Viendo Rigoberto que su esposa estaba siendo ultrajada, se lanzó sobre el malhechor pero otro de ellos le descargó dos disparos en la cabeza, cayendo aquel pobre hombre muerto sobre el agua.

Ana también estaba pasando por la misma situación de María. Su esposo Manuel no quiso ser una víctima más de aquellos asaltantes y emprendió su huida junto con Francisco y José.

Dos de aquellos hombres endemoniados empezaron a dispararnos, nos cuenta Manuel, y por la espalda le metieron un balazo a mi amigo José.  Solamente lo ví caer en medio del río, pero algo me decía que siguiera corriendo. Así lo hice. De otra manera no estuviera contando mi desgracia que a causa de eso tengo frecuentes pesadillas al dormir y veo a mi esposa llamarme pidiendo mi ayuda.

Mire, mi hermano, siguió relatando Manuel, aun escuchó las risas de placer de aquellos hombres salvajes al darse cuenta que se quedaban solos con nuestras esposas y creo que fui un completo cobarde al correr y abandonarlas.
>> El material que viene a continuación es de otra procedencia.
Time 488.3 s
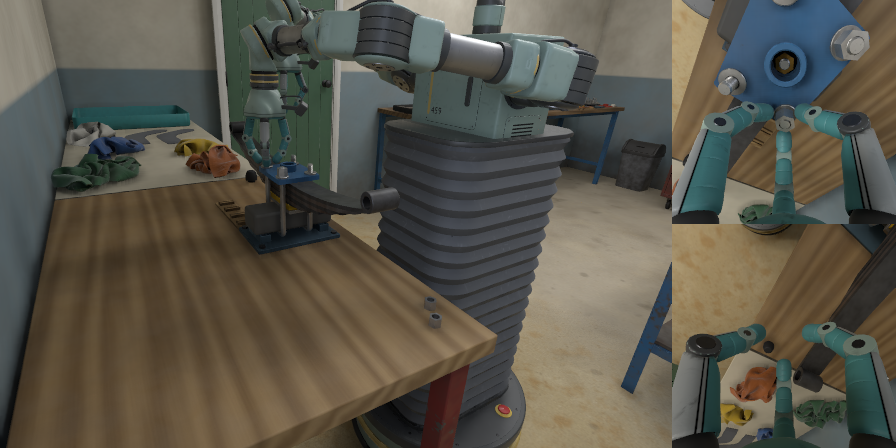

Hasta la fecha, nos dice, no sabe nada de ellas, ¡ay de mí, cuando mi hijita me pregunte ¿dónde está su Mamy?!

Amigo lector, esta catastrofe familiar les ha pasado a muchos al pasar las fronteras en busca de un destino mejor, son muy pocas las personas que no han tenido serias problemas en el camino. Pero la mayor parte de nuestros huéspedes de Casa Juan Diego podrían escribir una novela sobre sus aventuras.

Cada míercoles celebramos misa en la casa y personas voluntarias se ofrecen para contar su historia y ahí frente a todos hemos visto a los hombres llorar.

Son cientos de crímenes que han quedado impunes sin tener las autoridades mexicanas el más mínimo interés en investigar o buscar una solución a esta ola de asesinatos.

Nadie se hace responsable de esta situación que cada día se pone peor por la crisis económica de México y el tremendo éxodo de personas de Centro y Sur América hacia el norte.

¿Cuántos niños inocentes se han quedado esperando un juguete de sus padres o ansiando verlo entrar por la puerta de su casa un día? Nadie les dirá que sus vidas han sido perdidas.

B.J.H.

Trabajador Católico de Houston, Vol. XVI, No. 3, mayo-junio 1996.